Why do sandwiches taste better when someone else makes them?

Profiilikuva
Kirjoittaja on New Yorkissa varttunut ja Helsingissä naisistunut copywriter.

Dear Mom,

Like most people, I like to listen to Spotify while I’m working. Spotify is God’s gift to open-plan offices. But I have a problem. All my playlists sound like shit. The songs all sound the same. And it turns out there actually is a limit to how many times a person can listen to Pokerface without wanting to poke chopsticks into their ears. So I asked my art director friend to send me one of his playlists. He did and I listened. Aaaaaaah, it’s amazing!
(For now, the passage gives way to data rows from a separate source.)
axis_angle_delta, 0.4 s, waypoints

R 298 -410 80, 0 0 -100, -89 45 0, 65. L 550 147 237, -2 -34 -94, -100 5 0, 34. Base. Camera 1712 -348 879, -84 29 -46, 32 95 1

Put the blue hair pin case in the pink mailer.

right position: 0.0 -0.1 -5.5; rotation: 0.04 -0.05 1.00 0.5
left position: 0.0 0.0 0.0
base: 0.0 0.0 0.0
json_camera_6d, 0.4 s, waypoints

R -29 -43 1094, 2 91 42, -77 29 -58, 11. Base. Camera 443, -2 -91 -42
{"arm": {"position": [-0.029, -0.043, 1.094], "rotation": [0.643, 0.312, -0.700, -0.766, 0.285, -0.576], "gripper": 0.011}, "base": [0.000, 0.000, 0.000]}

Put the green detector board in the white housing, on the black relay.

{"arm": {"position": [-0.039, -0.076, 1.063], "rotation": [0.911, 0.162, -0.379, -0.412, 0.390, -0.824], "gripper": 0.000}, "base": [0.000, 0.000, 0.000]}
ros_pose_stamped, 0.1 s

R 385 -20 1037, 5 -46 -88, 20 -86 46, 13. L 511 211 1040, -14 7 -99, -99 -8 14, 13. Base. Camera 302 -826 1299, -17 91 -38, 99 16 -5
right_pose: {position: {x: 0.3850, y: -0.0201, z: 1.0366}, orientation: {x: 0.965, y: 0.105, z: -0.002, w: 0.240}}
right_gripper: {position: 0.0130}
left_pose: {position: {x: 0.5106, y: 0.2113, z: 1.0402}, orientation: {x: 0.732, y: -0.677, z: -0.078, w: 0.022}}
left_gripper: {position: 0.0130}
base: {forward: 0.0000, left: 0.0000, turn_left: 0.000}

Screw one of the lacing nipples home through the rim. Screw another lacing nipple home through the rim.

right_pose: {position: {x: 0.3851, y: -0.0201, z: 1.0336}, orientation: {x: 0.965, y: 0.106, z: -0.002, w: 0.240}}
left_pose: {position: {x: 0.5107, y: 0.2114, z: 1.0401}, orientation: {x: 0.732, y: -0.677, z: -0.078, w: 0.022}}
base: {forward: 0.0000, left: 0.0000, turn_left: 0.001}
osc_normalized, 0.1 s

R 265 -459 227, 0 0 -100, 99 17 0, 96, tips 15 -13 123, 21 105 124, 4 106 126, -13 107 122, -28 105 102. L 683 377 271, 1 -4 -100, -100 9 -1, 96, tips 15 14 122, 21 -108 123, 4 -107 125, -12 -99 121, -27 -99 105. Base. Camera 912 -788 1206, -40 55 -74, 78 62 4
OMG, he’s not just an AD, he’s also a DJ! A musical genius! But wait a second… why does everyone from Lady Gaga to Ladytron sound better on Jere’s playlist than they do on mine? I think it might have something to do with sandwiches.

Daniel Kahneman is a Nobel Prize winning economic psychologist. He’s written lots of interesting things about how people make decisions, noting that people are generally more likely to focus on avoiding risks than making gains when they make decisions about all sorts of things. As I said, his contributions to the field of economic psychology won him a Nobel Prize. But he should have gotten one for answering a question that has plagued and perplexed mankind since biblical times: Why do sandwiches always taste better when someone else makes them?

Kahneman said in the Food and Drink issue of the New York Times Magazine that: ”When you make your own sandwich, you anticipate its taste as you’re working on it. And when you think of a particular food for a while, you become less hungry for it later. Researchers at Carnegie Mellon University, for example, found that imagining eating M&Ms makes you eat fewer of them. It’s a kind of specific satiation, just as most people find room for dessert when they couldn’t have another bite of their steak. The sandwich that another person prepares is not ”preconsumed” in the same way.”

So basically the process of stacking bread, meat, cheese, lettuce and mayo causes you to loose your appetite for that ham sandwich you were craving. I guess it makes sense. But I can’t help but wonder why so many chefs are… well, fat. I guess maybe they emotionally eat because the food they work so hard to make doesn’t taste as good to them as it does to everyone else. It’s actually kind of depressing when you think about it.

I guess the same principle can be applied to most things, really. Maybe “the sandwich theory” is also the answer to why it so often feels like everyone else’s work is better than your own. Or why it’s easier to see the beauty in other people than in yourself.

Ugh… I have to go. I just reread this letter and it sounds like crap. I need a sandwich.